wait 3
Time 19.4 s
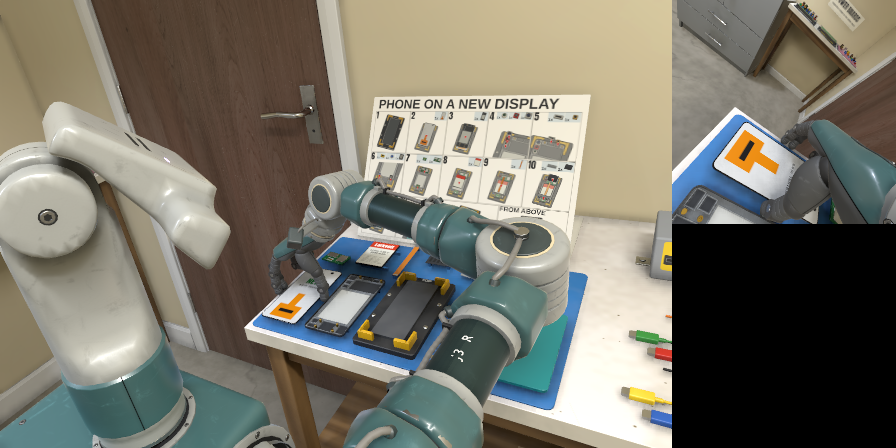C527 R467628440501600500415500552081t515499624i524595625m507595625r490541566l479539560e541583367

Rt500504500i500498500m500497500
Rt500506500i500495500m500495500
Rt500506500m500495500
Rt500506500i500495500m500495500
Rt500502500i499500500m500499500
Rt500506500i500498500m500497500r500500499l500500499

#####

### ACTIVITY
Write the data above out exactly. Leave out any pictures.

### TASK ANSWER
wait 3
Time 19.4 s
C527 R467628440501600500415500552081t515499624i524595625m507595625r490541566l479539560e541583367

Rt500504500i500498500m500497500
Rt500506500i500495500m500495500
Rt500506500m500495500
Rt500506500i500495500m500495500
Rt500502500i499500500m500499500
Rt500506500i500498500m500497500r500500499l500500499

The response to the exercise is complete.